Tito de Morais acrescenta que “muitas vezes, os jovens não têm noção de estarem a cometer atos e condutas criminais”, nem sabem que podem incorrer em penas pesadas.
O especialista sublinha que estes casos “não acontecem da noite para o dia” e que os pais devem estar atentos quando as crianças começam a usar os dispositivos.
“Cada vez mais cedo, os miúdos são entregues às tecnologias online e ficam sozinhos, sem qualquer acompanhamento”, lamenta, alertando as famílias para a importância de estarem presentes quando as crianças “começam a despertar para a internet”.
Nas sessões nas escolas, Tito de Morais já teve crianças de oito anos a quererem saber “o que era a darkweb ou o que era o Tor”, um navegador da darkweb que garante o anonimato.
“É quando andam na escola que começam a entrar neste mundo”, lembra o especialista, explicando que as motivações vão desde querer ganhar fama entre os colegas até querer “entrar nos sistemas das escolas para alterar as notas”.
Uns são autodidatas, outros aprendem com os colegas. Todos correm riscos “quando começam a entrar na darkweb e na darknet“, alertou Tito de Morais.
Há mais de duas décadas que alerta para os perigos do uso da internet, tendo criado em 2003 o projeto “MiudosSegurosNa.Net” para ajudar famílias, escolas e comunidades a promover uma utilização responsável e segura.
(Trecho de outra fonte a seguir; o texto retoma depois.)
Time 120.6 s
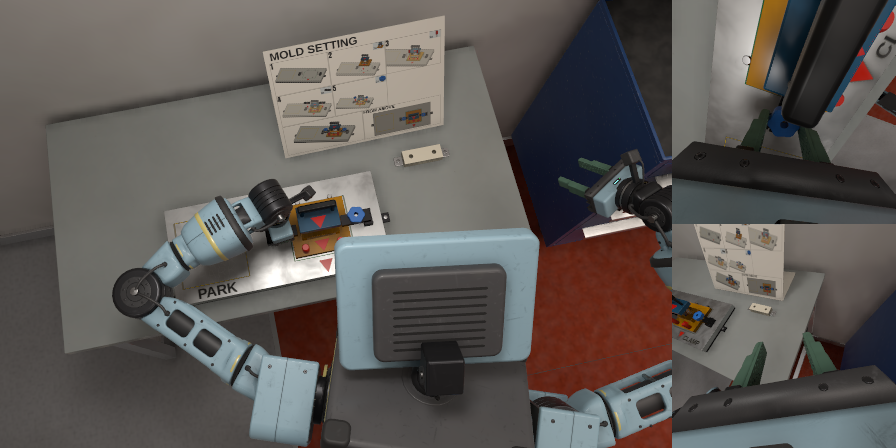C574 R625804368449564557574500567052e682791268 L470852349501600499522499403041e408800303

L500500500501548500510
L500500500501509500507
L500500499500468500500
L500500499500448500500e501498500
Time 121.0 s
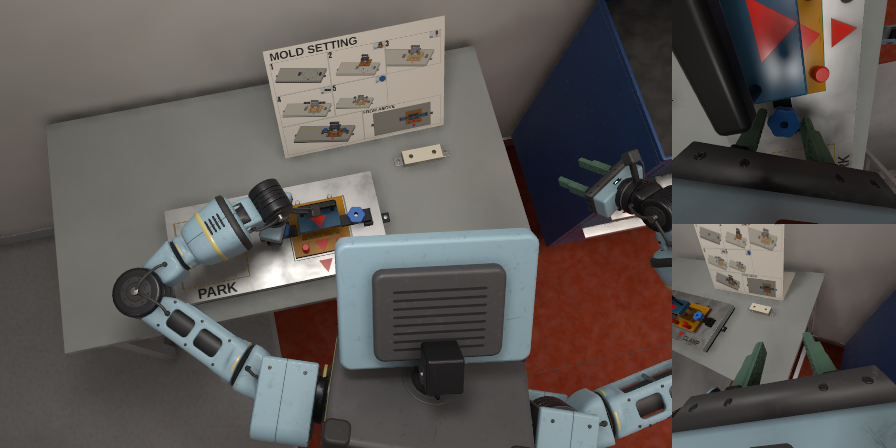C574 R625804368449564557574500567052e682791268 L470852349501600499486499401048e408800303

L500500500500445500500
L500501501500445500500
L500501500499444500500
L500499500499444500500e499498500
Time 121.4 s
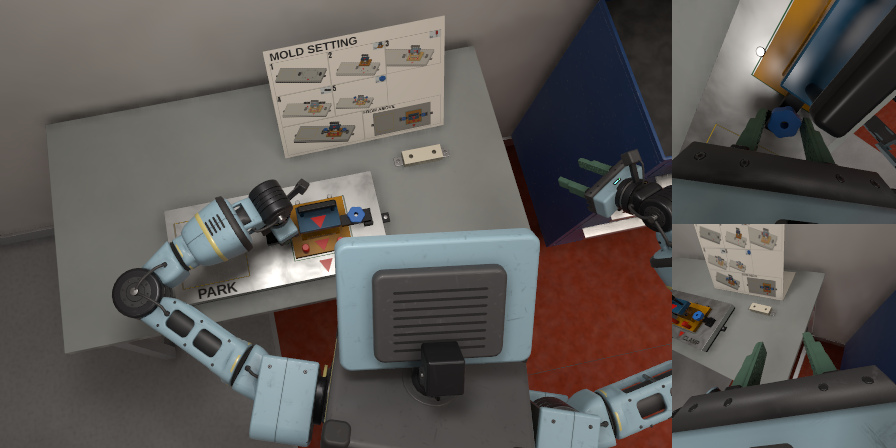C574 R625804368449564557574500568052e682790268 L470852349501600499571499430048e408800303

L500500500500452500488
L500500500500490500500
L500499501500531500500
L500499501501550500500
O fundador do Projeto MiudosSegurosNa.Net lamenta a pouca investigação sobre a cibercriminalidade juvenil e lembra que os grandes temas do inicio do século se mantêm atuais.
A grande revolução nos últimos 20 anos foi o aparecimento de dispositivos táteis, que vieram permitir o seu uso a qualquer pessoa, mesmo sem saber ler. A evolução da tecnologia fez descer a idade de utilização de forma drástica: “hoje temos crianças de meses a usar smartphones“, lamentou.